Dans sa position sur le rapport Stora, la Fondation soutient la création d'une instance de justice transitionnelle en France, la commission Mémoires et Vérité ou Alliance et vérité. Si elle se montre critique à l'égard de certaines positions du rapport Stora, elle propose le transfert au Panthéon de l'écrivain pied-noir Jules Roy, officier de l'armée française, ami d'Albert Camus, qui a pris position pour l'indépendance de l'Algérie et qui avait écrit J'accuse le général Massu en 1972. Si le transfert de Gisèle Halimi au Panthéon peut être une piste intéressante, qui ne fait toutefois pas l'unanimité en France, si on veut réconcilier les mémoires françaises, il me semble que d'autres personnalités doivent lui être associées. Jules Roy est assurément une bonne piste. J'avais pensé également au général Pâris de Bollardière, seul officier supérieur ayant dit non à la torture. Je pense qu'une plaque au panthéon en hommage aux inspecteurs de l'éducation nationale assassinés par l'OAS, trois Algériens (Mouloud Feraoun, Ali Hamoutene et Salah Ould Aoudia) et trois Français (Max Marchand, Marcel Basset, Robert Aymard), le 15 mars 1962 à Château-Royal, s'impose également, à l'instar de celle existant en hommage au général Delestraint, héros de la résistance, dont le nom est gravé en lettres de bronze. La Fondation critique également Stora pour son choix du 19 mars qui n'est pas la fin de la guerre d'Algérie. D'ailleurs, les Algériens préfèrent à cette date le 1er novembre et le 5 juillet. Quant à l'Union nationale des combattants, association d'anciens combattants, classée à droite, elle reproche au rapport Stora de ne pas suffisamment honorer les morts pour la France selon les déclarations de son président le général Longuet qui exprime ici un point de vue nationaliste.

S'il se revendique d'une influence camusienne, le rapport de Benjamin Stora contient des ambiguïtés expliquant ces réactions négatives. En voulant faire plaisir à tout le monde y compris les pieds noirs en demandant une commission d'historiens sur les massacres d'Oran, on courait le risque de ne satisfaire personne. Jean-Jacques Jordi a d'ailleurs reproché à Stora de ne pas parler des enlèvements d'Européens à Alger après le 19 mars 1962. Si Stora se revendique de la figure d'Albert Camus en prétendant vouloir être un passeur entre la France et l'Algérie, en invoquant Sartre, figure tutélaire de la gauche marxiste dans son rapport, Stora n'a-t-il pas une nouvelle fois privilégié l'engagement au détriment de l'impartialité ? Il semble néanmoins qu'en dépit des critiques, son rapport a l'aval du pouvoir politique français dont la stratégie politique sur le plan du discours est d'être en même temps de droite et de gauche. Le président Macron a besoin d'une caution intellectuelle progressiste, dans son duel annoncé contre Marine Le Pen, comme il a privilégié une approche libérale de l'économie jusqu'à la pandémie du covid.
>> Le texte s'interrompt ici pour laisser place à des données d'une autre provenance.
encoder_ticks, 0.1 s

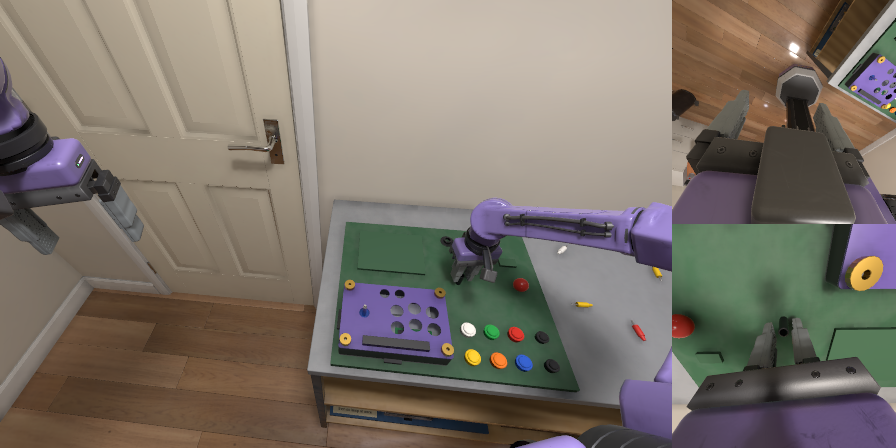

A travers ce rapport, le président Macron cherche à séduire la diaspora algérienne vivant en France. Indéniablement, il a eu raison de faire appel à l'expertise scientifique de Benjamin Stora qui travaille sur cette question, non pas depuis le début de ses recherches commencées sous la direction de Charles Robert Ageron, mais depuis sa naissance à Constantine en 1950. Les Algériens doivent comprendre que c'était une mission quasiment impossible pour un historien français écrivant un rapport pour le gouvernement français dans le contexte politique actuel. Indéniablement, l'Algérie lui doit beaucoup pour avoir obtenu la reconnaissance de l'assassinat d'Ali Boumendjel qui en annonce d'autres. Si la critique est aisée, il était un des seuls de sa génération à avoir la légitimité et le courage intellectuel pour obtenir ce résultat et il ne méritait pas certaines attaques à caractère antisémite parfois lues en Algérie. Ce rapport pose finalement une fascinante question éthique et philosophique : Peut-on être en même temps camusien et sartrien ? Benjamin Stora est peut-être l'historien qui a été le plus loin dans le dépassement de cette contradiction.